Further back. Lord Byron McMeanie-Jerkson? Smart guy, right? I mean, he IS a lord.

Watch this, kids.

“Hey, Lord Byron, want to watch a movie?”

“What? What ARE you talking about?”

“A movie. A film. How about ‘The Empire Strikes Back’?”

“I, I am afraid I do not understand. Who are you? How did you get past the guards? What in the –“

“The guards are all dead, Byron. I killed them. Where’s the remote?”

“The what? Remote what? You killed the guards?! Untie me!”

“HERE it is!”

(Sound of television turning on, followed by sound of big walker robot thingies at the beginning of “The Empire Strikes Back,” followed by the sound of Lord Byron’s skull spontaneously exploding.)

“Anyone have a towel?”

Apologies for the graphic imagery, but it’s true. EVERYONE IN THE WHOLE WORLD has seen “Empire Strikes Back,” but this so-called “lord,” with all his fancy education in poetry and blood pudding and horseback riding, his world would simply cave in.

Dummy.

The fact, the thing that all old people leave out, is that human history is the history of stupid animals getting smarter and smarter. — And then stupider, around the time of the Reagan administration, but then smarter again. It’s the history of intellectual progress. It’s a big puzzle, with each generation adding to a big picture. And we owe old folks a due, sure. Without their thought processes and life experiences, we’d never be where we are now. A piece would be missing, and the whole Jenga tower would crumble. But we’re not stupid, not most of us at least.

My roommate Matt’s a pretty dim bulb, but then, he’ll probably spend his life as a waiter at a Chili’s in the Midwest, not really working on the puzzle at all.

Old people like to say that there WAS a time when everyone was smart and when everyone was good. They call this “the golden age” or “the good old days.” For your grandparents now, this was probably around the 1950s or so.

Nothing about the 1950s was golden. And it certainly wasn’t smart. Women couldn’t go to college. Blacks couldn’t either. It was boring and wrong, and people weren’t really good. They were just content, because anything was better than World War II.

Contentment is like a time machine. You get comfortable enough, you’re back in the Stone Age with no rights and no brains. You don’t put together half of a puzzle. You don’t leave the Jenga tower teetering.

Contentment is the enemy of evolution, and evolution is the business we’re in. We’ve got a job to do — a puzzle to put together.

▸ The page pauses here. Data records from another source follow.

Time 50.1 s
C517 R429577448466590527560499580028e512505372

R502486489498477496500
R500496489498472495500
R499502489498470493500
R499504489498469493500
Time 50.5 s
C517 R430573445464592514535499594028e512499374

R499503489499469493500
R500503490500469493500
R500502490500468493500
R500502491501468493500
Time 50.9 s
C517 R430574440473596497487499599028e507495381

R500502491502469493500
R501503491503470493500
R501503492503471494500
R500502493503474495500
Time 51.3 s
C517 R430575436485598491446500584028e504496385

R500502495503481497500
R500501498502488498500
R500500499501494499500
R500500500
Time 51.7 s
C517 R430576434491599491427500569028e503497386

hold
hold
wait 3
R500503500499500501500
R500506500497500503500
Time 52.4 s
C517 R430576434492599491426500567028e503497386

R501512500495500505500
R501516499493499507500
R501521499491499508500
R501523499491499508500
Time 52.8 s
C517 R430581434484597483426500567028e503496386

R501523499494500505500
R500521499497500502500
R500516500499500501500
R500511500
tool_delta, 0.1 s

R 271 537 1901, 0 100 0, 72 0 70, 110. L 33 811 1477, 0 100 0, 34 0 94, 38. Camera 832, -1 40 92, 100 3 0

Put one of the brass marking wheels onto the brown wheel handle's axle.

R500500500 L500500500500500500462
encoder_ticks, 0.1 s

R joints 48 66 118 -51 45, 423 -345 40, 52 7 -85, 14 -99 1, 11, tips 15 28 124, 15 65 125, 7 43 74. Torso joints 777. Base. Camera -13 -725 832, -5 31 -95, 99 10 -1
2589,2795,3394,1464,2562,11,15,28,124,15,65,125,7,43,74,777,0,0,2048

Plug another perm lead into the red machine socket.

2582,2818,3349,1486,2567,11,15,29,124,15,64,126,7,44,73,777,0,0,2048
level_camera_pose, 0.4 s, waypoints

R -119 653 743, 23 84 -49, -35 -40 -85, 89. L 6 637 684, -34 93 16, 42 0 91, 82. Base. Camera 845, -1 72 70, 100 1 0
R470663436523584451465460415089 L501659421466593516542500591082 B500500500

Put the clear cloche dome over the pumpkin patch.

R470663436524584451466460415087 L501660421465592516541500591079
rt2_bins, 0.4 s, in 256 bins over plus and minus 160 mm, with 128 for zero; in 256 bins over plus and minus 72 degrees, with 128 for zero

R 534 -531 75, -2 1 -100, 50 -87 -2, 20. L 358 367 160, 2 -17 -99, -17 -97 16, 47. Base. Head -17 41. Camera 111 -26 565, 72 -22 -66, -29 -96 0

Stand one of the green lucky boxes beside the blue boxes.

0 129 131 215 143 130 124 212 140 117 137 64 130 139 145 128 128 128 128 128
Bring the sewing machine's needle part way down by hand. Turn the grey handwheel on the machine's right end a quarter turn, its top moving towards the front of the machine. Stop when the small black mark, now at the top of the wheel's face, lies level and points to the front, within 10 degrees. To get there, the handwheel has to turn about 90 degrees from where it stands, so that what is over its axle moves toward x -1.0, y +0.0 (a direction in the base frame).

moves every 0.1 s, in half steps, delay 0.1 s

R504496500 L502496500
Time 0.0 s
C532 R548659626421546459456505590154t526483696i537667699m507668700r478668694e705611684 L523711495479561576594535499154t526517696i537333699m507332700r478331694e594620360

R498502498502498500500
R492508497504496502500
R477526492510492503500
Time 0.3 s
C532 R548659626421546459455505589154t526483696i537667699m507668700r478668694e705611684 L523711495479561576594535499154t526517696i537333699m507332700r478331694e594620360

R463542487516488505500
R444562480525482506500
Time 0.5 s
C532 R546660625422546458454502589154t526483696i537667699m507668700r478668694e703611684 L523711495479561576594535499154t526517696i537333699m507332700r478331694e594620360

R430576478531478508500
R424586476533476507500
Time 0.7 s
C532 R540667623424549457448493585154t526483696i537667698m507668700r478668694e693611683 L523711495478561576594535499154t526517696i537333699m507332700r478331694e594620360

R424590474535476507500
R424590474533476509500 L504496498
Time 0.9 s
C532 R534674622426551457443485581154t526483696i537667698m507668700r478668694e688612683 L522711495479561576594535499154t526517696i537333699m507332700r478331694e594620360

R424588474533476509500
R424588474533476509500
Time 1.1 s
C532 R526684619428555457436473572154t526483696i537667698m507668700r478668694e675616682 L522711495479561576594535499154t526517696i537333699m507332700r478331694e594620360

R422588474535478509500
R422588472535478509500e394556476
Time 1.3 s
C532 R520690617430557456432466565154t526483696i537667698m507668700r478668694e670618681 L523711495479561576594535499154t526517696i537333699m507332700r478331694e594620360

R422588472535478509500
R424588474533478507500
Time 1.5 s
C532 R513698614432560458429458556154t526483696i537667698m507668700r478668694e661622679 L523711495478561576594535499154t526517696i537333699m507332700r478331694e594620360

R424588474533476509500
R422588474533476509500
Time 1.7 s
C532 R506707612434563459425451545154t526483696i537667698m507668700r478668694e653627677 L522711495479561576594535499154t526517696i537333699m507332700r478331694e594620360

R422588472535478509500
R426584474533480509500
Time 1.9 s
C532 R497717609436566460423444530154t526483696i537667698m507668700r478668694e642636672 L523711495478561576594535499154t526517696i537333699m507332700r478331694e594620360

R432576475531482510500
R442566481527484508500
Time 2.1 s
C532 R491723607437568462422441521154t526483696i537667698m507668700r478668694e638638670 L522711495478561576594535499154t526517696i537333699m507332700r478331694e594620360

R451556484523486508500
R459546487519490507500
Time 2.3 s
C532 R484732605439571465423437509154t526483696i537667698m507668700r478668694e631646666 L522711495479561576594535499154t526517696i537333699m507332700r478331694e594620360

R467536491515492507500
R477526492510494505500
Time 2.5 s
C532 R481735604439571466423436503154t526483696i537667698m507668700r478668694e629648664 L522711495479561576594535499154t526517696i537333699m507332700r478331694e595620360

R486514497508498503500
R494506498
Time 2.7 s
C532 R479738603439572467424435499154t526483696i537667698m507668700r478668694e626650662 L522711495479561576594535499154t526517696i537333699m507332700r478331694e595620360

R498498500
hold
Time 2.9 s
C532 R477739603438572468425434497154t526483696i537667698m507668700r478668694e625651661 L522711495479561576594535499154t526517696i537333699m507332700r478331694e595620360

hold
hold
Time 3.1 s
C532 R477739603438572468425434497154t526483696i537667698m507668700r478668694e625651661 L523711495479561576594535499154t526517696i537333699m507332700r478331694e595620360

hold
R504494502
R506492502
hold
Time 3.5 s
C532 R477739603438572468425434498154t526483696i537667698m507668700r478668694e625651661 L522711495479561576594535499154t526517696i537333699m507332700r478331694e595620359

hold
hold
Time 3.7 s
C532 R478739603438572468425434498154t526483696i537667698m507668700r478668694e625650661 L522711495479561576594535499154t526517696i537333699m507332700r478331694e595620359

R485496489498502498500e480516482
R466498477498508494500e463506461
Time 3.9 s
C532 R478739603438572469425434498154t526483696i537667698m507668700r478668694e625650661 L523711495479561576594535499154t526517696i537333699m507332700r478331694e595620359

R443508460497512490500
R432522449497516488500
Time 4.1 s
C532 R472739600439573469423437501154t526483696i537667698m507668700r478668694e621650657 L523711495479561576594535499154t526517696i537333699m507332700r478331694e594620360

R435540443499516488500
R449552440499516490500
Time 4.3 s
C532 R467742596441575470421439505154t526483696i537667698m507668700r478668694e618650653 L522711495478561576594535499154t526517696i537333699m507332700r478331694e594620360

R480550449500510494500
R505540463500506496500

Televangelists will tell you that society is falling apart, because, as intelligence and technology have become increasingly important in modern times, morality has been deprioritized. In other words, the smarter we get, the meaner we get.

Wrong.

Society isn’t falling apart. It was never together. We’re not de-evolving from some utopia. Things aren’t simply getting worse. History’s not divided into “the good old days” and right now. Those blissfully stupid people in the Bible weren’t good. They were full of the same gears and wires as us, and they were just as weird and foolish and human. But we’ve got cooler gadgets, and we’re inventing more every day.

In that sense, history’s kind of like the James Bond series. We may not all be Sean Connerys, but we’ve got cars that go underwater, and there’s something to be said for that. Besides, what has Sean Connery done recently?

Come to think of it, what has Moses done recently?

“Hey, Moses! You with the beard!”

“Yes.”

“Darth Vader is Luke Skywalker’s father.”

(Long silence.) “You’re f—ing kidding me. Get the f— out of here.”

“No. No f—ing s—.”

(Sound of Moses smacking me with his staffy-thing and running away.)

Greg Yolen is a sophomore in Pierson College. Stop reading now. OK, now.